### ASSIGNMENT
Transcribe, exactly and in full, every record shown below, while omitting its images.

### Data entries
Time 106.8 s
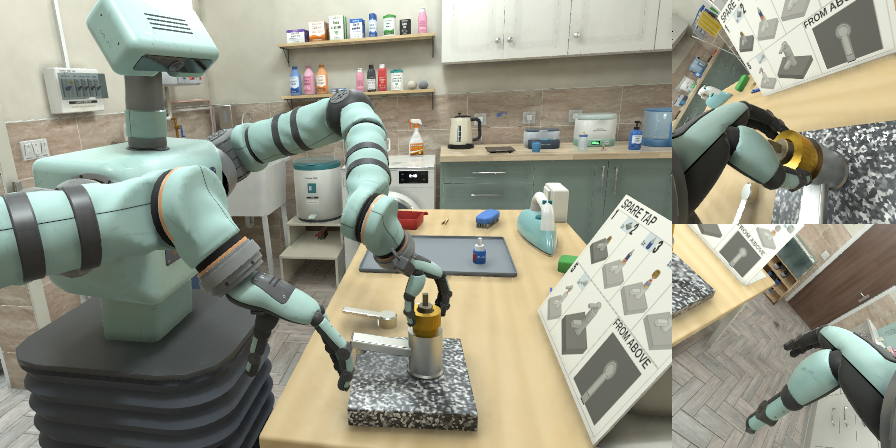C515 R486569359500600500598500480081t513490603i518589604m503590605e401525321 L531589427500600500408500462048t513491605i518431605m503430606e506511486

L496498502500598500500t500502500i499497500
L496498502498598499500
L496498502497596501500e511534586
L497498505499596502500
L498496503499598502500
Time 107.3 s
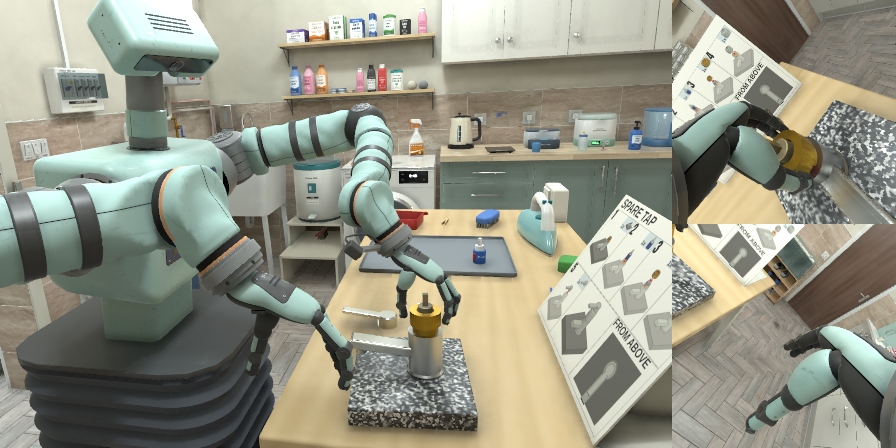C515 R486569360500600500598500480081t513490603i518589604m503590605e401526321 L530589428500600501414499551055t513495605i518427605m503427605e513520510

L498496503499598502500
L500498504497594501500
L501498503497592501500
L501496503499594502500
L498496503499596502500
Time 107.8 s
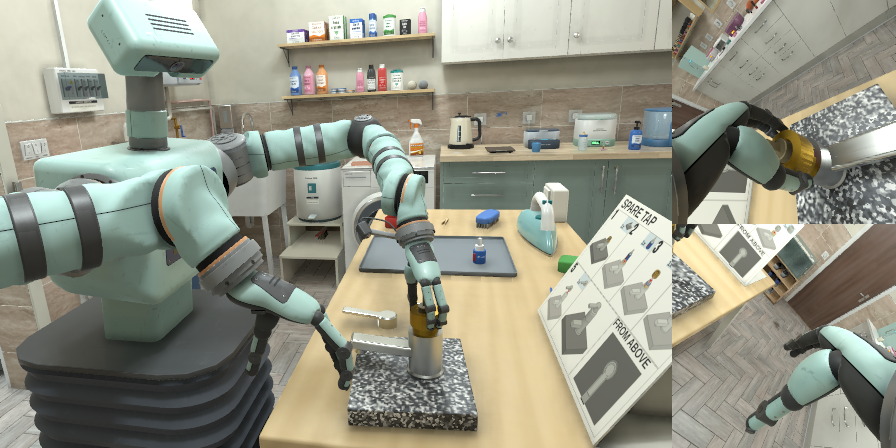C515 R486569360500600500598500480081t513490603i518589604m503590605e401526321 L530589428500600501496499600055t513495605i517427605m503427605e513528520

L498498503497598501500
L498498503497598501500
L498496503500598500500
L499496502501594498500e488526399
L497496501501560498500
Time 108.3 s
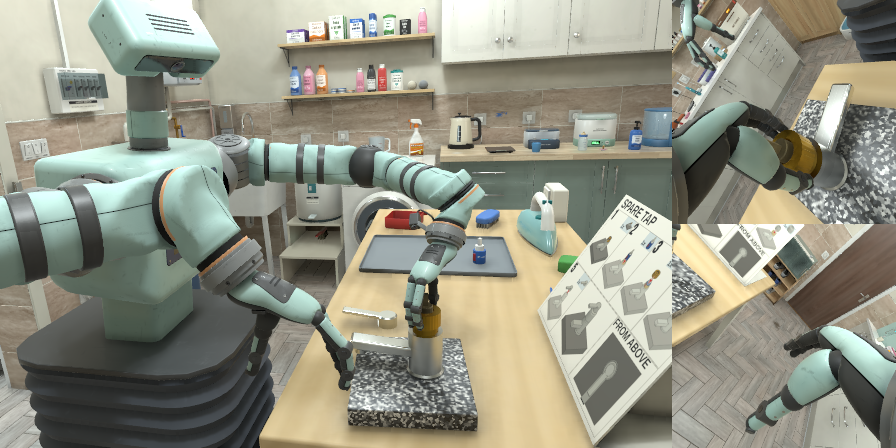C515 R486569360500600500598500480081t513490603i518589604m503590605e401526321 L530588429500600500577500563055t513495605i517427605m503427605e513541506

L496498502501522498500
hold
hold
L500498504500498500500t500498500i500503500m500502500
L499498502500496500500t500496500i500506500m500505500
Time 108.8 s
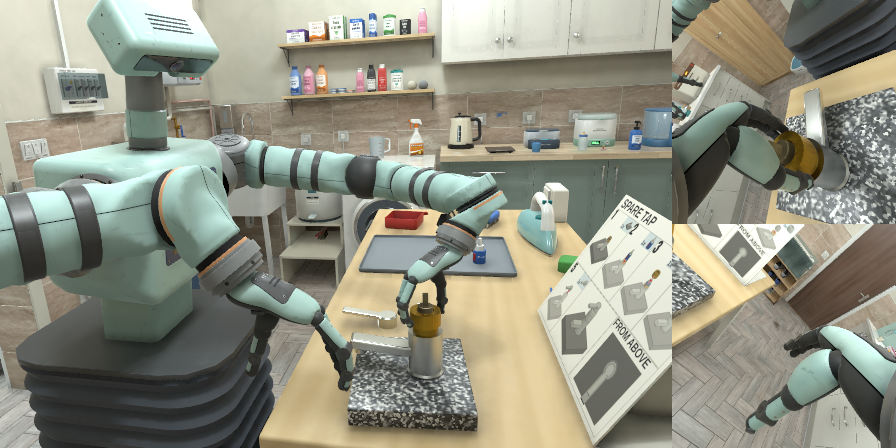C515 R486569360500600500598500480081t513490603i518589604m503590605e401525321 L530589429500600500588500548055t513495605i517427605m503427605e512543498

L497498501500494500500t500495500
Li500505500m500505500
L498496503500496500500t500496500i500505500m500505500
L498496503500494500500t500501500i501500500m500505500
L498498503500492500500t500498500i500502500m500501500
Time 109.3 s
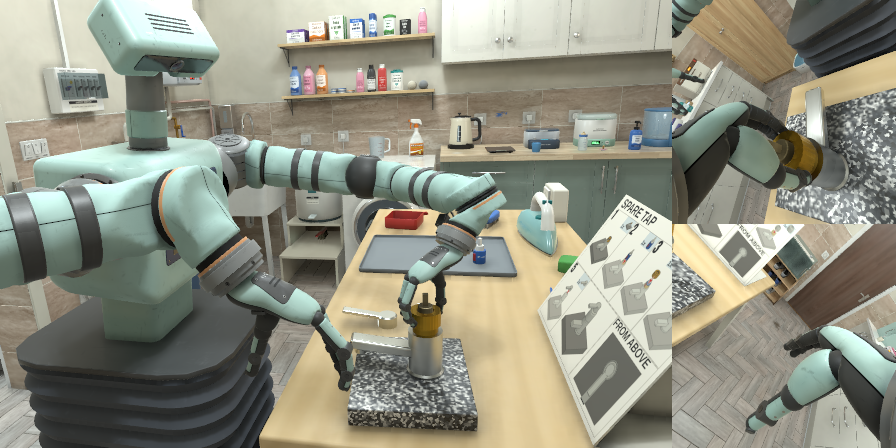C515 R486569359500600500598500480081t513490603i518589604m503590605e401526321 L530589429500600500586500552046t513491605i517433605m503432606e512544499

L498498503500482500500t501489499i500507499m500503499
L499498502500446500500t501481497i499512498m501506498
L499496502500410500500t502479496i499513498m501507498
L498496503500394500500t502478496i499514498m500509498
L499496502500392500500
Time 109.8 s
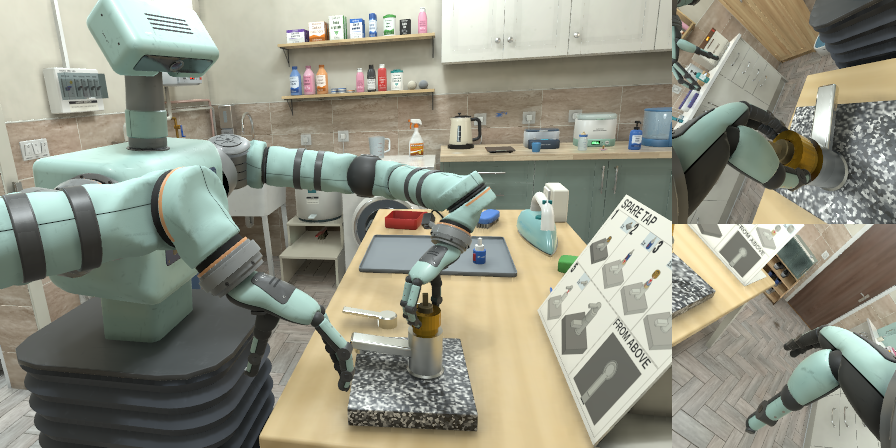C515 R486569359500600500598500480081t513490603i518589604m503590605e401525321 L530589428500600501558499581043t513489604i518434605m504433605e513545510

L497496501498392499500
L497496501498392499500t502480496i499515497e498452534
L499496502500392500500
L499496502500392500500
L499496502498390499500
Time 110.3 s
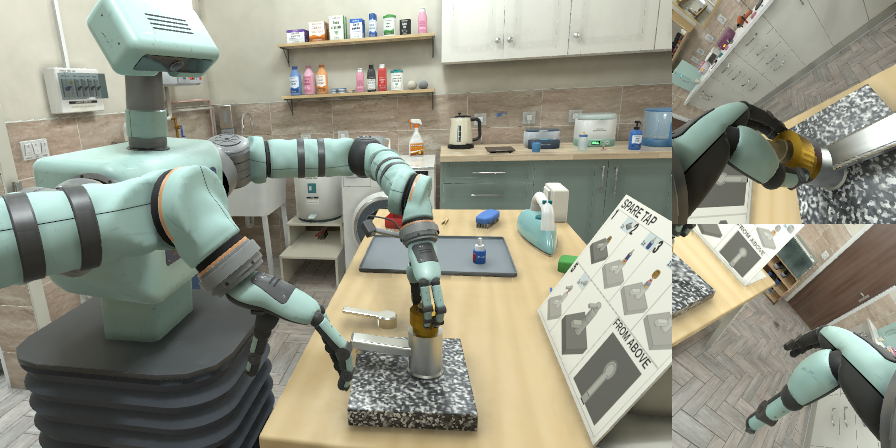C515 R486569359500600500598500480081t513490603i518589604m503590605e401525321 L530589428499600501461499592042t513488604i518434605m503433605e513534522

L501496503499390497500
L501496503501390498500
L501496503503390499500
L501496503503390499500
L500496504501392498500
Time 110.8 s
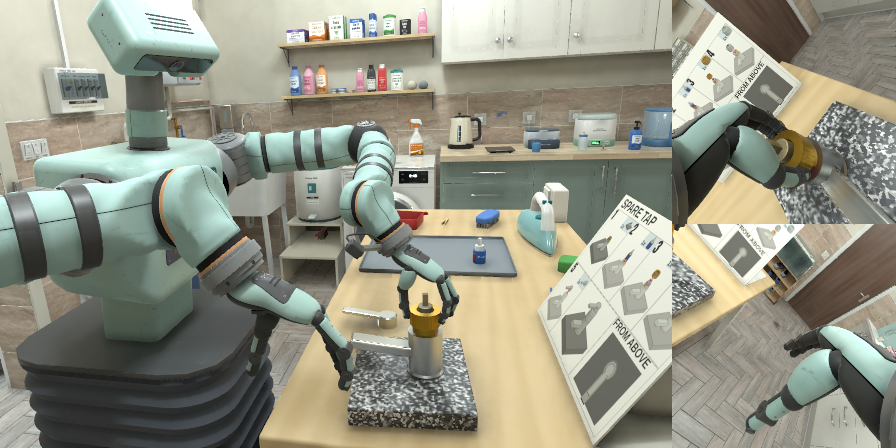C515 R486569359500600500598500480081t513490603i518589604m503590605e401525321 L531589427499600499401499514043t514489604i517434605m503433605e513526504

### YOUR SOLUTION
Time 106.8 s
C515 R486569359500600500598500480081t513490603i518589604m503590605e401525321 L531589427500600500408500462048t513491605i518431605m503430606e506511486

L496498502500598500500t500502500i499497500
L496498502498598499500
L496498502497596501500e511534586
L497498505499596502500
L498496503499598502500
Time 107.3 s
C515 R486569360500600500598500480081t513490603i518589604m503590605e401526321 L530589428500600501414499551055t513495605i518427605m503427605e513520510

L498496503499598502500
L500498504497594501500
L501498503497592501500
L501496503499594502500
L498496503499596502500
Time 107.8 s
C515 R486569360500600500598500480081t513490603i518589604m503590605e401526321 L530589428500600501496499600055t513495605i517427605m503427605e513528520

L498498503497598501500
L498498503497598501500
L498496503500598500500
L499496502501594498500e488526399
L497496501501560498500
Time 108.3 s
C515 R486569360500600500598500480081t513490603i518589604m503590605e401526321 L530588429500600500577500563055t513495605i517427605m503427605e513541506

L496498502501522498500
hold
hold
L500498504500498500500t500498500i500503500m500502500
L499498502500496500500t500496500i500506500m500505500
Time 108.8 s
C515 R486569360500600500598500480081t513490603i518589604m503590605e401525321 L530589429500600500588500548055t513495605i517427605m503427605e512543498

L497498501500494500500t500495500
Li500505500m500505500
L498496503500496500500t500496500i500505500m500505500
L498496503500494500500t500501500i501500500m500505500
L498498503500492500500t500498500i500502500m500501500
Time 109.3 s
C515 R486569359500600500598500480081t513490603i518589604m503590605e401526321 L530589429500600500586500552046t513491605i517433605m503432606e512544499

L498498503500482500500t501489499i500507499m500503499
L499498502500446500500t501481497i499512498m501506498
L499496502500410500500t502479496i499513498m501507498
L498496503500394500500t502478496i499514498m500509498
L499496502500392500500
Time 109.8 s
C515 R486569359500600500598500480081t513490603i518589604m503590605e401525321 L530589428500600501558499581043t513489604i518434605m504433605e513545510

L497496501498392499500
L497496501498392499500t502480496i499515497e498452534
L499496502500392500500
L499496502500392500500
L499496502498390499500
Time 110.3 s
C515 R486569359500600500598500480081t513490603i518589604m503590605e401525321 L530589428499600501461499592042t513488604i518434605m503433605e513534522

L501496503499390497500
L501496503501390498500
L501496503503390499500
L501496503503390499500
L500496504501392498500
Time 110.8 s
C515 R486569359500600500598500480081t513490603i518589604m503590605e401525321 L531589427499600499401499514043t514489604i517434605m503433605e513526504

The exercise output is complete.